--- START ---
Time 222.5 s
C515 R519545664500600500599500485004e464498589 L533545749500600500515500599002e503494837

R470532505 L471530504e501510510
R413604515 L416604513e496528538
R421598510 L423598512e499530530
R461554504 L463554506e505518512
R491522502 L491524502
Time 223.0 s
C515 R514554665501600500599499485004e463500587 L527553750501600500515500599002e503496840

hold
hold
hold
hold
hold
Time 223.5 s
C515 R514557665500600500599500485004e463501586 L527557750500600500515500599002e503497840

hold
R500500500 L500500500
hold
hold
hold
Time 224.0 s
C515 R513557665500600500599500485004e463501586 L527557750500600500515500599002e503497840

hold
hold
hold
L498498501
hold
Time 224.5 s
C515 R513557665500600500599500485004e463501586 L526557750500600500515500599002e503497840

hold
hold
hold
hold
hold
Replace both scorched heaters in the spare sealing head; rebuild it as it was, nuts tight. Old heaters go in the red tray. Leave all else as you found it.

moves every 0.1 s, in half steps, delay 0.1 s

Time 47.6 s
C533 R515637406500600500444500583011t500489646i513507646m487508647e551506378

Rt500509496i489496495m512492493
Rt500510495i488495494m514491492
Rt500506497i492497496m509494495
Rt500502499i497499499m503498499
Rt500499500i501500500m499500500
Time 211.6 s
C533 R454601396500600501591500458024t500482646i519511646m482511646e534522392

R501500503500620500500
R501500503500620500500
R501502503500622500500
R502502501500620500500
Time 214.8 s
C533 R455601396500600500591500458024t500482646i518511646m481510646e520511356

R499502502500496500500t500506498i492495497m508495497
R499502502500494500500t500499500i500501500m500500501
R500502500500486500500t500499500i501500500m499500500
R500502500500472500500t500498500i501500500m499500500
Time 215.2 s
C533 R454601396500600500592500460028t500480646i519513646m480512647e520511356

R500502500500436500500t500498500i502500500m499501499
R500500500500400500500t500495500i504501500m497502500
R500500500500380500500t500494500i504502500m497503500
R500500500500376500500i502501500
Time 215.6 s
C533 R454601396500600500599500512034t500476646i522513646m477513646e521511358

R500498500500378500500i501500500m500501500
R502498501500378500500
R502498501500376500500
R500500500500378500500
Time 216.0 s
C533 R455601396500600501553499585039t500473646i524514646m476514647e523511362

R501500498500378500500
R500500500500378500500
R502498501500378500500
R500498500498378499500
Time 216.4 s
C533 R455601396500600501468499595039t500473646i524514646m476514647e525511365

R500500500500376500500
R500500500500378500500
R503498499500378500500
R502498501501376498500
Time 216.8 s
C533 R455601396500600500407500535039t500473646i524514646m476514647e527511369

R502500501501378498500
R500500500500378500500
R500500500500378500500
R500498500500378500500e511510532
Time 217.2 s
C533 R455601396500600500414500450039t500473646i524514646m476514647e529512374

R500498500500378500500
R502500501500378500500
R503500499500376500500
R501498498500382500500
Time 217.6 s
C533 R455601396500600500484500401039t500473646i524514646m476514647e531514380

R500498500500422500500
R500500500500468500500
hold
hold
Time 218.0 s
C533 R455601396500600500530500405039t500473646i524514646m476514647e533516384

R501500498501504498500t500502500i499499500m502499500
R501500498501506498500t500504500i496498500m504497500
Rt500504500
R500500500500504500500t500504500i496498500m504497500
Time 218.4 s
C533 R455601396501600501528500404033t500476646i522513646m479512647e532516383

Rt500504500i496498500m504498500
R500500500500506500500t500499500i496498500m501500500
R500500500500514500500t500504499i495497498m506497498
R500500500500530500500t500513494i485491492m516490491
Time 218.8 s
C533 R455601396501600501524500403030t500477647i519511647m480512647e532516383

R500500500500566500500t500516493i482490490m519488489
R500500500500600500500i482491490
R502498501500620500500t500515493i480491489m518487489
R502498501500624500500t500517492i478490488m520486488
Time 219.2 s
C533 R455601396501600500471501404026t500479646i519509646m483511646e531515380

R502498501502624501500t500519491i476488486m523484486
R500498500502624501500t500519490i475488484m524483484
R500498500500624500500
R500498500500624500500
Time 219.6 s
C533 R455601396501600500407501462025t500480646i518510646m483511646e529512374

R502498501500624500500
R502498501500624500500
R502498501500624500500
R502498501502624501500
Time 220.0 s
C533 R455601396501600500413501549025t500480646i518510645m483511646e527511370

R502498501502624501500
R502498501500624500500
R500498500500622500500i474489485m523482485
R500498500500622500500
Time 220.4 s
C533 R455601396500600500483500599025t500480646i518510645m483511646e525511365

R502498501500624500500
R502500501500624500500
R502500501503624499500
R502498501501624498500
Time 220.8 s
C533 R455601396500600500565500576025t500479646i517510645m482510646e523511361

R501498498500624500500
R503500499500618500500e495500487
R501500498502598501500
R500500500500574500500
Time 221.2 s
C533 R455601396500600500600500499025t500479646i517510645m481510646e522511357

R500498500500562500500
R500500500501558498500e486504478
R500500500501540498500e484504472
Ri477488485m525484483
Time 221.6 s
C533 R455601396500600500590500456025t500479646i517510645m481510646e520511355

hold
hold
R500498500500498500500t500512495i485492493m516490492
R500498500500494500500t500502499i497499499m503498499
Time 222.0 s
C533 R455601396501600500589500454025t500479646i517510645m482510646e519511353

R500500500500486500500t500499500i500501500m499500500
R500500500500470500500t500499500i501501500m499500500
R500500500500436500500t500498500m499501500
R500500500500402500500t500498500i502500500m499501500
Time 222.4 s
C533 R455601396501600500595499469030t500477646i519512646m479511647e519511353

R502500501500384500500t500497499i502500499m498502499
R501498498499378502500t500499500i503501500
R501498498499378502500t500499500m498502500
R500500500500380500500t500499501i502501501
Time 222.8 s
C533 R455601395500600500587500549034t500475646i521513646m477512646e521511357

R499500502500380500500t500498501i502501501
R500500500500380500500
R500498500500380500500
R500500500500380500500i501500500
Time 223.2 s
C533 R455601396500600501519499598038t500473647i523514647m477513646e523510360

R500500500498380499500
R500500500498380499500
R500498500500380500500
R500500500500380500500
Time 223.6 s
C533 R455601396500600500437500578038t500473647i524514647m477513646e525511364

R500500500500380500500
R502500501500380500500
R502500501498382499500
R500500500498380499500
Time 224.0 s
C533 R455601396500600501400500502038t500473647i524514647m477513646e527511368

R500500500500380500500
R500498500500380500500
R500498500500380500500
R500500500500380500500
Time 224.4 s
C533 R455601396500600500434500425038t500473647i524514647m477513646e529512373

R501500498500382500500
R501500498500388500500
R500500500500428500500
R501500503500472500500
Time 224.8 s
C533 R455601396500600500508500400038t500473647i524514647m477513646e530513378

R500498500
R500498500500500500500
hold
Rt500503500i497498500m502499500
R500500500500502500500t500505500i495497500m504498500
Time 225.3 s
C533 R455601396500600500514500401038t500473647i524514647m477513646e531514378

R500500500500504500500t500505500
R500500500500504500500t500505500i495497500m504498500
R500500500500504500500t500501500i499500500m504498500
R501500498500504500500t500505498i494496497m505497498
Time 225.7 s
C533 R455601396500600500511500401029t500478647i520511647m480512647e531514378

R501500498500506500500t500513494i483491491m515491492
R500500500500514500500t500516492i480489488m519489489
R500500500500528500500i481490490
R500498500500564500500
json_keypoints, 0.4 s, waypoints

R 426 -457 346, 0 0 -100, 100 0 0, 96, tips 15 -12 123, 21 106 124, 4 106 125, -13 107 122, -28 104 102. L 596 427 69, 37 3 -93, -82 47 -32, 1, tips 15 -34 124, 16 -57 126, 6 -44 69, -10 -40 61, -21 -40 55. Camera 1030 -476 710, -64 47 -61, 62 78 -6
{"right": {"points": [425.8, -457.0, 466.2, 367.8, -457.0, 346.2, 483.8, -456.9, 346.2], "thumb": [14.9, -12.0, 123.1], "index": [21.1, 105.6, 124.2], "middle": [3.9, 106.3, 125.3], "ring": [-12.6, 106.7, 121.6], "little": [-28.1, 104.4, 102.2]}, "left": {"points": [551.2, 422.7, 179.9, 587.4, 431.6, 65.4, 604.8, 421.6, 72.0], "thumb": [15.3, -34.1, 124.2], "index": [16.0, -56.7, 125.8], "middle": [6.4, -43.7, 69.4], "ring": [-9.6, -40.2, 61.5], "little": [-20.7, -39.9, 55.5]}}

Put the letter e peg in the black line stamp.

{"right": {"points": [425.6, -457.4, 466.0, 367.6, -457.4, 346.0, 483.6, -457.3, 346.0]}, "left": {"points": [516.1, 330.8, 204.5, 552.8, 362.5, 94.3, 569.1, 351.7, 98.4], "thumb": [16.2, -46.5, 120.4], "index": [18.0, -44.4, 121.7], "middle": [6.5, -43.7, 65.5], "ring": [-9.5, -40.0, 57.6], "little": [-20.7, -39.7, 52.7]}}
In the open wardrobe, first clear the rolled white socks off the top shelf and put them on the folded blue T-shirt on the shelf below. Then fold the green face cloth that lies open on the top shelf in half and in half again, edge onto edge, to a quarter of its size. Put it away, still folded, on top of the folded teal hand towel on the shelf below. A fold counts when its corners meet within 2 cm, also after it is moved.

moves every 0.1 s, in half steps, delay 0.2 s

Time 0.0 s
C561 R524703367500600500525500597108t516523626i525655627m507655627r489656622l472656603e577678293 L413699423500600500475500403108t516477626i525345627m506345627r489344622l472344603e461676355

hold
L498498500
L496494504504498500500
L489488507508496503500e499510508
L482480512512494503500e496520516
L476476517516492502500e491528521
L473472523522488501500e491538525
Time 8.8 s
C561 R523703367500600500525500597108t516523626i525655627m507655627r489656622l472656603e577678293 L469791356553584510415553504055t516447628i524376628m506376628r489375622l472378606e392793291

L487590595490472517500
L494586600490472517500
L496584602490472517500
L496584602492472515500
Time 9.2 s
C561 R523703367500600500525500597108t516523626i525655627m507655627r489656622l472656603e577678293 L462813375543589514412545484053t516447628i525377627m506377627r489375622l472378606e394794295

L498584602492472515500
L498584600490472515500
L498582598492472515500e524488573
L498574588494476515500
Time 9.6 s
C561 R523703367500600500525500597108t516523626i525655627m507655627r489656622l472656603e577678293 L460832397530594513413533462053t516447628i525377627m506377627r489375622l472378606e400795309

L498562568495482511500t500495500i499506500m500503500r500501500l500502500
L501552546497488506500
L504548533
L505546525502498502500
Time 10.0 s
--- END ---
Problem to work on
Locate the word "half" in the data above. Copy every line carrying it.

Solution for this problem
moves every 0.1 s, in half steps, delay 0.1 s
In the open wardrobe, first clear the rolled white socks off the top shelf and put them on the folded blue T-shirt on the shelf below. Then fold the green face cloth that lies open on the top shelf in half and in half again, edge onto edge, to a quarter of its size. Put it away, still folded, on top of the folded teal hand towel on the shelf below. A fold counts when its corners meet within 2 cm, also after it is moved.
moves every 0.1 s, in half steps, delay 0.2 s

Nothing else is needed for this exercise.